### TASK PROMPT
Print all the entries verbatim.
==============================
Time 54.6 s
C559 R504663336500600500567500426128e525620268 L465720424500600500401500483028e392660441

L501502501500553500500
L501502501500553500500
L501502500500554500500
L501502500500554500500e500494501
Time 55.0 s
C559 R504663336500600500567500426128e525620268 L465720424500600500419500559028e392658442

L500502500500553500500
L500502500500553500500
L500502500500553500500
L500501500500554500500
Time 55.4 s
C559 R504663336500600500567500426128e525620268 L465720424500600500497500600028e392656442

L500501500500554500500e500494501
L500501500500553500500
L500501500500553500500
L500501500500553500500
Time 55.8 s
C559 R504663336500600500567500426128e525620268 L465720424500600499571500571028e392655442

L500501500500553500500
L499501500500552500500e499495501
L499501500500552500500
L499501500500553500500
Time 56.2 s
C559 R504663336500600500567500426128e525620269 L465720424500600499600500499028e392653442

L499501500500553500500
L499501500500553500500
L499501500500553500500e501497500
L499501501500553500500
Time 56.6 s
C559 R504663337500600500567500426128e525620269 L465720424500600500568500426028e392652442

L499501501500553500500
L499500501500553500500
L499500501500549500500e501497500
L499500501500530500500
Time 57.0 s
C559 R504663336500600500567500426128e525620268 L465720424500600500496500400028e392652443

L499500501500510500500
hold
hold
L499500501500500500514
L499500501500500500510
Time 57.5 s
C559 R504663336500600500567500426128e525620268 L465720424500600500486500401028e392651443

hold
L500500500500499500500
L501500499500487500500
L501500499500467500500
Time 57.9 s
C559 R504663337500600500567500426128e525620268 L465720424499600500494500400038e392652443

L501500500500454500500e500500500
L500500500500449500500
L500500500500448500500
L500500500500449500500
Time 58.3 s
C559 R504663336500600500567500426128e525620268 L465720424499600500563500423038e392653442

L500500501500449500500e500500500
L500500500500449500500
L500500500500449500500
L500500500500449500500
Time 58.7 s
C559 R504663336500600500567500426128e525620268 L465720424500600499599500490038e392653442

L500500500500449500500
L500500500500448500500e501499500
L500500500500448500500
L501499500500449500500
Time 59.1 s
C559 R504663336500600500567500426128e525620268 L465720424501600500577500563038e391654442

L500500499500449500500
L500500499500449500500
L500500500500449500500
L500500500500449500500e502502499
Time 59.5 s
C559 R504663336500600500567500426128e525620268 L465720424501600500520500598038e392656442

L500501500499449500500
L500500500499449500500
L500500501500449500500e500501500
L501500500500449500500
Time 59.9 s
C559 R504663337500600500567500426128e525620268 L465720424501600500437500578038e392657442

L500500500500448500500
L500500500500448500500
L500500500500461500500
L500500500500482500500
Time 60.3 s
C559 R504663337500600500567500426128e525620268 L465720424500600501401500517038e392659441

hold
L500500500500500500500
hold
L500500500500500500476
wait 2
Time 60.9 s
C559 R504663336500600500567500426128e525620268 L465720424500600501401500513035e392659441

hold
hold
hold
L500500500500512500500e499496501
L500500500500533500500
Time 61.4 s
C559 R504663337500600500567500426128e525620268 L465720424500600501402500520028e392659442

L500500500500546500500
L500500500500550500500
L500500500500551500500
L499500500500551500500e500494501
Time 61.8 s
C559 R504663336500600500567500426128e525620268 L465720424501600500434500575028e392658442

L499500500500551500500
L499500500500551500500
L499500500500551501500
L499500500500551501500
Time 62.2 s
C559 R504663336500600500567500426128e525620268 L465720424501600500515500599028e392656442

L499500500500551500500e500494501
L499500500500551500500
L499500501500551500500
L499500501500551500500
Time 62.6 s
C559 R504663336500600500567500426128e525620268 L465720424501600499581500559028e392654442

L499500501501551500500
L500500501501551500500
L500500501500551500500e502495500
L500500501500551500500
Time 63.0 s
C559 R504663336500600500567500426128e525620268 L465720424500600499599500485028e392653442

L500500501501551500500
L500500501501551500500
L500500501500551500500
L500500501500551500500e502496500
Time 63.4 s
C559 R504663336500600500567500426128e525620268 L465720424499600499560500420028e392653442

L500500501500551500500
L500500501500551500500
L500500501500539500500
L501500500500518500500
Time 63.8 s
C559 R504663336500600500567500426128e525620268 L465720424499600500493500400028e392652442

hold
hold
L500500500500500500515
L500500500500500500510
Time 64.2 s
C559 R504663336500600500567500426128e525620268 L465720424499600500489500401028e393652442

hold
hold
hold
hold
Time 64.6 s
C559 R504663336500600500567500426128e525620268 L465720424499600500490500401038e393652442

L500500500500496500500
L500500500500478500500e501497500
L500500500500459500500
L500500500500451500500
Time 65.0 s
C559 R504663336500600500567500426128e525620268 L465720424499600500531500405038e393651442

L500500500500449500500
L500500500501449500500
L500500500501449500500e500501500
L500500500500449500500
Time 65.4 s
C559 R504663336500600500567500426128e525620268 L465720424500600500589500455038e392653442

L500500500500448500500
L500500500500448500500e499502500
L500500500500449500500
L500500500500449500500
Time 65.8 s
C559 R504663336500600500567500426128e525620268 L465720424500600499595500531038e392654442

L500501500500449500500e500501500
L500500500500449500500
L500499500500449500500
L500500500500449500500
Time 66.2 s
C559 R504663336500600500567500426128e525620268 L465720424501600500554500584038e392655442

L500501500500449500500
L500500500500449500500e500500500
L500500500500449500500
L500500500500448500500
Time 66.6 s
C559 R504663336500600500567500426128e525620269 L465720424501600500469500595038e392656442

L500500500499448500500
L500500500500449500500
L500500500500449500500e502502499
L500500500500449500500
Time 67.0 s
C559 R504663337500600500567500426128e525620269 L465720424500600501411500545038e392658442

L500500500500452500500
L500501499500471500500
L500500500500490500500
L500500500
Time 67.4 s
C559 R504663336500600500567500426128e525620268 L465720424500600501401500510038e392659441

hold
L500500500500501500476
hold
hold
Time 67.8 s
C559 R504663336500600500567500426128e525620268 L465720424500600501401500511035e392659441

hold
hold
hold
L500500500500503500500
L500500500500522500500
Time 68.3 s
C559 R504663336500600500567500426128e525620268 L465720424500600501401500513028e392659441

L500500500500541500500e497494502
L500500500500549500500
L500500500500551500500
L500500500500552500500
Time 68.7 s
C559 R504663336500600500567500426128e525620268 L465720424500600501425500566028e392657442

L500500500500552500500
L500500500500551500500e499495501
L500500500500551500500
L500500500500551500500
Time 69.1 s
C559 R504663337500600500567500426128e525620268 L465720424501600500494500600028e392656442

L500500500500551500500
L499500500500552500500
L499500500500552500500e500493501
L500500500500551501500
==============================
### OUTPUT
Time 54.6 s
C559 R504663336500600500567500426128e525620268 L465720424500600500401500483028e392660441

L501502501500553500500
L501502501500553500500
L501502500500554500500
L501502500500554500500e500494501
Time 55.0 s
C559 R504663336500600500567500426128e525620268 L465720424500600500419500559028e392658442

L500502500500553500500
L500502500500553500500
L500502500500553500500
L500501500500554500500
Time 55.4 s
C559 R504663336500600500567500426128e525620268 L465720424500600500497500600028e392656442

L500501500500554500500e500494501
L500501500500553500500
L500501500500553500500
L500501500500553500500
Time 55.8 s
C559 R504663336500600500567500426128e525620268 L465720424500600499571500571028e392655442

L500501500500553500500
L499501500500552500500e499495501
L499501500500552500500
L499501500500553500500
Time 56.2 s
C559 R504663336500600500567500426128e525620269 L465720424500600499600500499028e392653442

L499501500500553500500
L499501500500553500500
L499501500500553500500e501497500
L499501501500553500500
Time 56.6 s
C559 R504663337500600500567500426128e525620269 L465720424500600500568500426028e392652442

L499501501500553500500
L499500501500553500500
L499500501500549500500e501497500
L499500501500530500500
Time 57.0 s
C559 R504663336500600500567500426128e525620268 L465720424500600500496500400028e392652443

L499500501500510500500
hold
hold
L499500501500500500514
L499500501500500500510
Time 57.5 s
C559 R504663336500600500567500426128e525620268 L465720424500600500486500401028e392651443

hold
L500500500500499500500
L501500499500487500500
L501500499500467500500
Time 57.9 s
C559 R504663337500600500567500426128e525620268 L465720424499600500494500400038e392652443

L501500500500454500500e500500500
L500500500500449500500
L500500500500448500500
L500500500500449500500
Time 58.3 s
C559 R504663336500600500567500426128e525620268 L465720424499600500563500423038e392653442

L500500501500449500500e500500500
L500500500500449500500
L500500500500449500500
L500500500500449500500
Time 58.7 s
C559 R504663336500600500567500426128e525620268 L465720424500600499599500490038e392653442

L500500500500449500500
L500500500500448500500e501499500
L500500500500448500500
L501499500500449500500
Time 59.1 s
C559 R504663336500600500567500426128e525620268 L465720424501600500577500563038e391654442

L500500499500449500500
L500500499500449500500
L500500500500449500500
L500500500500449500500e502502499
Time 59.5 s
C559 R504663336500600500567500426128e525620268 L465720424501600500520500598038e392656442

L500501500499449500500
L500500500499449500500
L500500501500449500500e500501500
L501500500500449500500
Time 59.9 s
C559 R504663337500600500567500426128e525620268 L465720424501600500437500578038e392657442

L500500500500448500500
L500500500500448500500
L500500500500461500500
L500500500500482500500
Time 60.3 s
C559 R504663337500600500567500426128e525620268 L465720424500600501401500517038e392659441

hold
L500500500500500500500
hold
L500500500500500500476
wait 2
Time 60.9 s
C559 R504663336500600500567500426128e525620268 L465720424500600501401500513035e392659441

hold
hold
hold
L500500500500512500500e499496501
L500500500500533500500
Time 61.4 s
C559 R504663337500600500567500426128e525620268 L465720424500600501402500520028e392659442

L500500500500546500500
L500500500500550500500
L500500500500551500500
L499500500500551500500e500494501
Time 61.8 s
C559 R504663336500600500567500426128e525620268 L465720424501600500434500575028e392658442

L499500500500551500500
L499500500500551500500
L499500500500551501500
L499500500500551501500
Time 62.2 s
C559 R504663336500600500567500426128e525620268 L465720424501600500515500599028e392656442

L499500500500551500500e500494501
L499500500500551500500
L499500501500551500500
L499500501500551500500
Time 62.6 s
C559 R504663336500600500567500426128e525620268 L465720424501600499581500559028e392654442

L499500501501551500500
L500500501501551500500
L500500501500551500500e502495500
L500500501500551500500
Time 63.0 s
C559 R504663336500600500567500426128e525620268 L465720424500600499599500485028e392653442

L500500501501551500500
L500500501501551500500
L500500501500551500500
L500500501500551500500e502496500
Time 63.4 s
C559 R504663336500600500567500426128e525620268 L465720424499600499560500420028e392653442

L500500501500551500500
L500500501500551500500
L500500501500539500500
L501500500500518500500
Time 63.8 s
C559 R504663336500600500567500426128e525620268 L465720424499600500493500400028e392652442

hold
hold
L500500500500500500515
L500500500500500500510
Time 64.2 s
C559 R504663336500600500567500426128e525620268 L465720424499600500489500401028e393652442

hold
hold
hold
hold
Time 64.6 s
C559 R504663336500600500567500426128e525620268 L465720424499600500490500401038e393652442

L500500500500496500500
L500500500500478500500e501497500
L500500500500459500500
L500500500500451500500
Time 65.0 s
C559 R504663336500600500567500426128e525620268 L465720424499600500531500405038e393651442

L500500500500449500500
L500500500501449500500
L500500500501449500500e500501500
L500500500500449500500
Time 65.4 s
C559 R504663336500600500567500426128e525620268 L465720424500600500589500455038e392653442

L500500500500448500500
L500500500500448500500e499502500
L500500500500449500500
L500500500500449500500
Time 65.8 s
C559 R504663336500600500567500426128e525620268 L465720424500600499595500531038e392654442

L500501500500449500500e500501500
L500500500500449500500
L500499500500449500500
L500500500500449500500
Time 66.2 s
C559 R504663336500600500567500426128e525620268 L465720424501600500554500584038e392655442

L500501500500449500500
L500500500500449500500e500500500
L500500500500449500500
L500500500500448500500
Time 66.6 s
C559 R504663336500600500567500426128e525620269 L465720424501600500469500595038e392656442

L500500500499448500500
L500500500500449500500
L500500500500449500500e502502499
L500500500500449500500
Time 67.0 s
C559 R504663337500600500567500426128e525620269 L465720424500600501411500545038e392658442

L500500500500452500500
L500501499500471500500
L500500500500490500500
L500500500
Time 67.4 s
C559 R504663336500600500567500426128e525620268 L465720424500600501401500510038e392659441

hold
L500500500500501500476
hold
hold
Time 67.8 s
C559 R504663336500600500567500426128e525620268 L465720424500600501401500511035e392659441

hold
hold
hold
L500500500500503500500
L500500500500522500500
Time 68.3 s
C559 R504663336500600500567500426128e525620268 L465720424500600501401500513028e392659441

L500500500500541500500e497494502
L500500500500549500500
L500500500500551500500
L500500500500552500500
Time 68.7 s
C559 R504663336500600500567500426128e525620268 L465720424500600501425500566028e392657442

L500500500500552500500
L500500500500551500500e499495501
L500500500500551500500
L500500500500551500500
Time 69.1 s
C559 R504663337500600500567500426128e525620268 L465720424501600500494500600028e392656442

L500500500500551500500
L499500500500552500500
L499500500500552500500e500493501
L500500500500551501500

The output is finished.